Comparative Research

Existing tools for digital self-regulation largely focus on reducing time spent on technologies through blocking, friction, or post-hoc analytics (e.g., One Sec, ScreenZen, Jomo, RescueTime), but do not support improving the quality of engagement or users’ independent thinking. In contrast, in-LLM learning modes (e.g., ChatGPT Study Mode, Claude Learning Mode) promote reasoning only after users have already deferred cognition to the model, reinforcing LLM-first behavior. Early pre-use interventions such as Mind28 begin to address this gap by enforcing a brief “think-first” phase, but rely heavily on user motivation. Together, this work reveals a clear opportunity for systems that intervene immediately before LLM prompting, using lightweight, structured cognitive support to activate independent reasoning without blocking AI use.

We want to combine some of the ad-blocking competitors that we’ve seen (ScreenZen / 1Sec) with some of the intervention competitors that we’ve seen (MindMeister) in order to create a Google Chrome extension which really encourages users who may find themselves almost defaulting to LLMs for certain tasks to engage in more critical thinking. After feedback that we have received in our post-study interviews, we ideally want our intervention to be somewhere in the bottom-left quadrant of our chart– an intervention that occurs immediately (before prompting the LLM with your question) and an intervention that is leaning towards being complex, but not overwhelming (allowing for customization and potential different interruptions we can explore based on ideas that other competitors had).

The majority of the other tools that involve post-activity tracking and delayed interventions primarily involve understanding the analytics of people’s usage and screen time and then imposing certain quantitative amounts of friction (screens, limits, blocking, etc.) to try to correct for and adjust for that behavior.

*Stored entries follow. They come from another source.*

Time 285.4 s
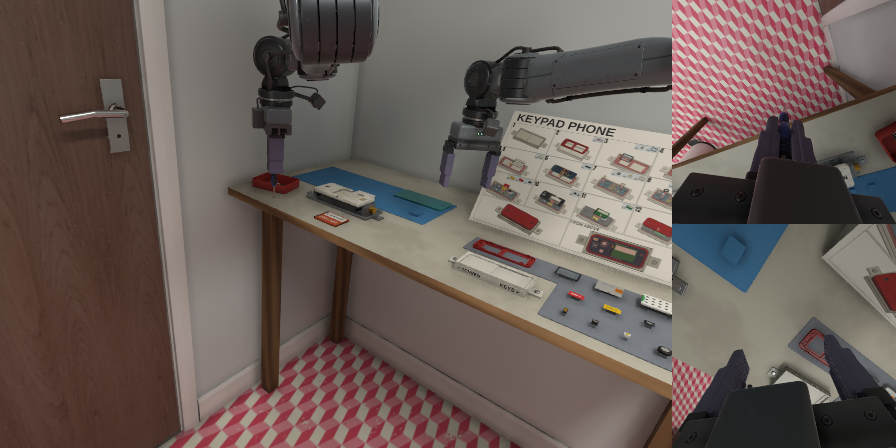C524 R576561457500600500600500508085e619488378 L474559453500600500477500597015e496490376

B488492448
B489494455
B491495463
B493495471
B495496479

The main problem with these types of interventions is that they do not try to improve the time that the user spends using those kinds of tools, they only try to reduce the time that the user spends on them. For example, tools like Jomo and RescueTime do not make the user more effective at using LLM tools and train them to get better at applying new technologies, instead they are trying to analyze their behavior after they use the tools and then set interventions after that analysis.

Mind28 represents an important first step toward pre-LLM interventions, but its simplicity places the burden of reflection almost entirely on the user. Our work builds on this foundation by exploring how carefully designed, customizable interruptions can support thinking without forcing users. By situating the intervention immediately before LLM prompting and enriching it with structured cognitive support, we aim to reduce reliance on user willpower and instead make critical thinking the path of least resistance.

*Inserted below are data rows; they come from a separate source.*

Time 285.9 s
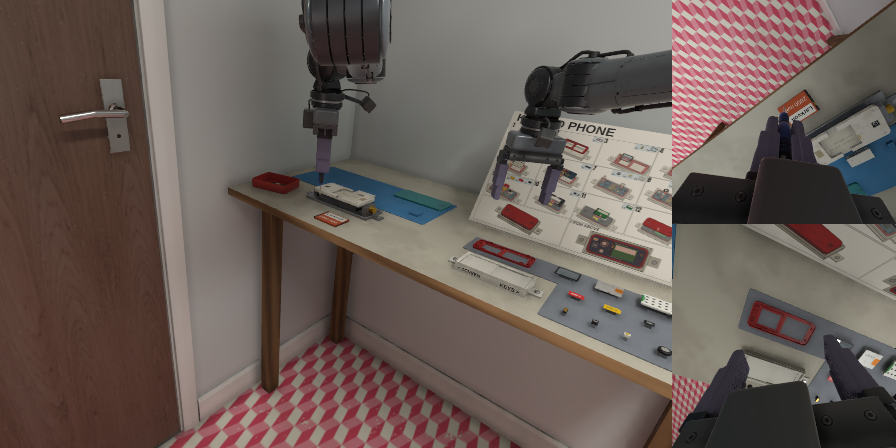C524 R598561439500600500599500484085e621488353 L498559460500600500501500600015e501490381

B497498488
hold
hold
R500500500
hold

X-Axis: Moment of Intervention (This is the amount of time or the relative time the intervention occurs after opening an app. For instance, if you are immediately prompted with the intervention / interruption, the intervention will be low on the X-axis. If there is a delay of several minutes, then the intervention will be high on the X-axis/

Y-Axis: Complexity (This refers to how complicated the app may be. This can refer to the amount of customization, the amount of onboarding, the number of features, where the app is solely just a chrome extension vs a chrome extension + mobile app + browser, etc.)